Infectious diseases are controlled by reducing pathogen replication within or transmission between hosts. Models can reliably evaluate alternative strategies for curtailing transmission, but only if interpersonal mixing is represented realistically. Compartmental modelers commonly use convex combinations of contacts within and among groups of similarly aged individuals, respectively termed preferential and proportionate mixing. Recently published face-to-face conversation and time-use studies suggest that parents and children and co-workers also mix preferentially. As indirect effects arise from the off-diagonal elements of mixing matrices, these observations are exceedingly important. Accordingly, we refined the formula published by Jacquez et al. [19] to account for these newly-observed patterns and estimated age-specific fractions of contacts with each preferred group. As the ages of contemporaries need not be identical nor those of parents and children to differ by exactly the generation time, we also estimated the variances of the Gaussian distributions with which we replaced the Kronecker delta commonly used in theoretical studies.
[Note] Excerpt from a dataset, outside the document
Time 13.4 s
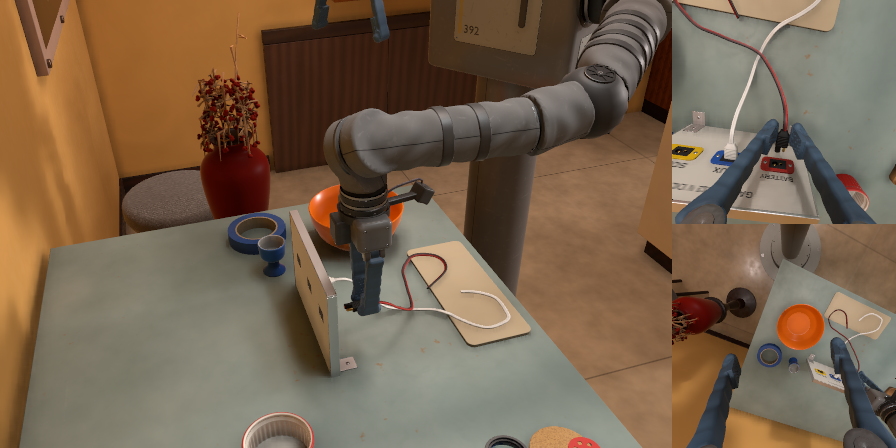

Our formulae reproduce observed patterns and can be used, given contacts, to estimate probabilities of infection on contact, infection rates, and reproduction numbers. As examples, we illustrate these calculations for influenza based on " attack rates" from a prospective household study during the 1957 pandemic and for varicella based on cumulative incidence estimated from a cross-sectional serological survey conducted from 1988-94, together with contact rates from the several face-to-face conversation and time-use studies. Susceptibility to infection on contact generally declines with age, but may be elevated among adolescents and adults with young children.